I have to wonder if there might be something fishy about your testing solutions and they are giving you false readings.
I’m not sure about my tests. The nitrite one gave me 0 in readings for quite some time, until they gradually started to rise (at the beginning of the cycle, around week 2).
I used the nitrate test on my tap water, which showed 0 mg/L, so both tests are ‘capable’ of showing a 0 result. Is there any other way to figure out if my tests are faulty?

I thought that such high spikes were weird too, as I couldn’t figure out where the spikes were coming from. I do add 1 mg/L of ammonia after each water change though, when the test showed 0 before the WC.
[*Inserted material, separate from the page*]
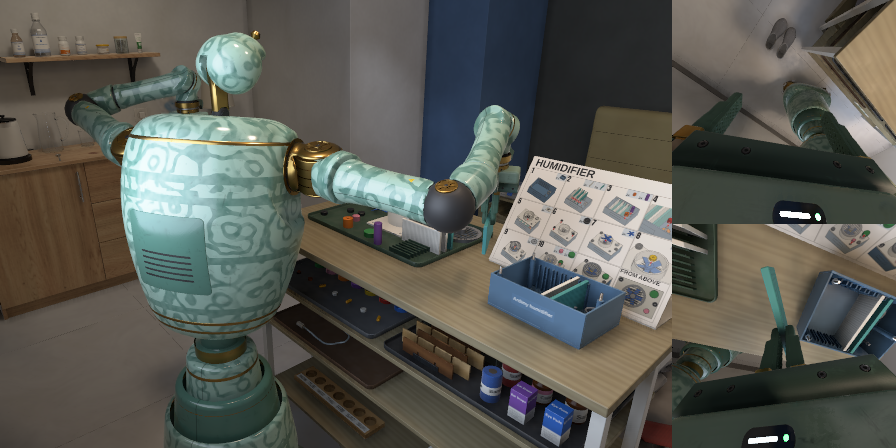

I don’t have any friends in the hobby, so I can’t test my water with anything but the tests I own myself. I can’t easily get some new dropping tests, because they’re 11-18 euros each to get, with ammonia and nitrate being the most expensive, but if that’s the only way...
The only other option I have are test strips, which showed me 0 for both nitrites and nitrates for a while, but those strips also test off the charts high values now.
 
mattgirl
  • #4
You say you add ammonia when you do water changes. Is that the only time you add it?
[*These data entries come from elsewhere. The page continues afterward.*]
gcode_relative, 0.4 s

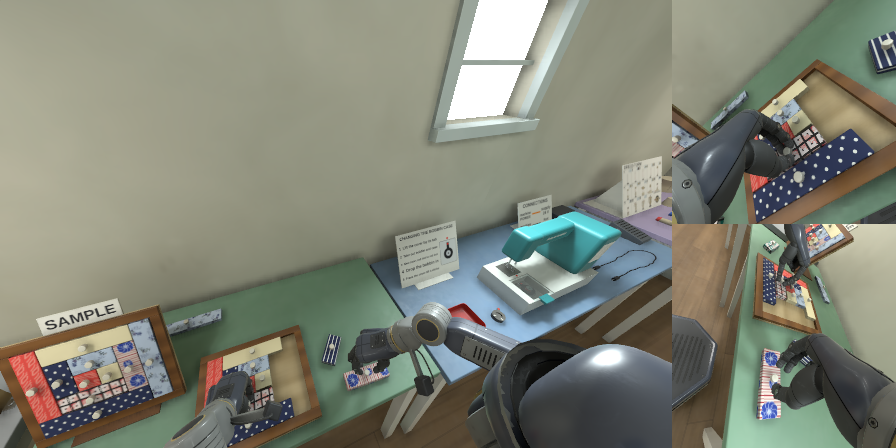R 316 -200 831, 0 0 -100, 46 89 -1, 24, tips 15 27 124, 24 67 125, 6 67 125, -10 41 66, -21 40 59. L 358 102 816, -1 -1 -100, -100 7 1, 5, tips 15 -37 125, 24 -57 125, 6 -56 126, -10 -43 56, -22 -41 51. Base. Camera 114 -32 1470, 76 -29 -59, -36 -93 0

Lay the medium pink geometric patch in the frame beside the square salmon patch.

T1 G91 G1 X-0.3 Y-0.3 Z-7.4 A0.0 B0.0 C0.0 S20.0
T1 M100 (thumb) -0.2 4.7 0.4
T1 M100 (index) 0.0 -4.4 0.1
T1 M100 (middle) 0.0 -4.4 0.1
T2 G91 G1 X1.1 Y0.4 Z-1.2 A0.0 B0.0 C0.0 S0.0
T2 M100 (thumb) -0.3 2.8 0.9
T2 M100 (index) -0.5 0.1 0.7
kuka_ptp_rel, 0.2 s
I wish I knew if there was a way to know for sure whether or not your tests are giving you a false reading. Getting readings this high with so little ammonia being processed just isn't making any kind of sense to me. Since both test strips and liquid tests are basically telling you the same thing it stands to reason that they are telling you the truth.

I may have asked this before but just in case I haven't. Are you adding anything other than ammonia and possibly a water conditioner when you do a water change? If you are using a water conditioner which one are you using?

You said you are running a HOB filter on this tank. What kind of media are you running in it? You also said the only thing in this tank is substrate and one plant. What kind of substrate is in there? There are some substrates that leach ammonia for a while. If a lot of ammonia is coming from yours it would partially explain the high levels of nitrites and nitrates. Although your nitrites should have dropped by now.

If you are still doing water changes every other day or so I would stop doing so since it doesn't seem to be helping.

I am going to suggest something that might be difficult for you to do but just might work. First change out as much of the water in this tank as you can. And then I suggest you get a bottle of Tetra Safe Start Plus. Once you pour it in this tank add enough ammonia to get it up to 1ppm daily. It may even be better if you could add .5ppm ammonia in the morning and .5ppm again 12 hours later.

Continue adding ammonia once or twice daily for 2 weeks. Don't run any of the test during this 2 weeks. The tests will tempt you to do something but you don't want to disrupt the process. At the end of 2 weeks run the tests to see where you are. You have to be diligent about adding ammonia every day. This is going to mimic a fish being in there producing ammonia.
 
glowingphoenix
  • Thread Starter
  • #5
You say you add ammonia when you do water changes. Is that the only time you add it?

I wish I knew if there was a way to know for sure whether or not your tests are giving you a false reading. Getting readings this high with so little ammonia being processed just isn't making any kind of sense to me. Since both test strips and liquid tests are basically telling you the same thing it stands to reason that they are telling you the truth.

I may have asked this before but just in case I haven't. Are you adding anything other than ammonia and possibly a water conditioner when you do a water change? If you are using a water conditioner which one are you using?

You said you are running a HOB filter on this tank. What kind of media are you running in it? You also said the only thing in this tank is substrate and one plant. What kind of substrate is in there? There are some substrates that leach ammonia for a while. If a lot of ammonia is coming from yours it would partially explain the high levels of nitrites and nitrates. Although your nitrites should have dropped by now.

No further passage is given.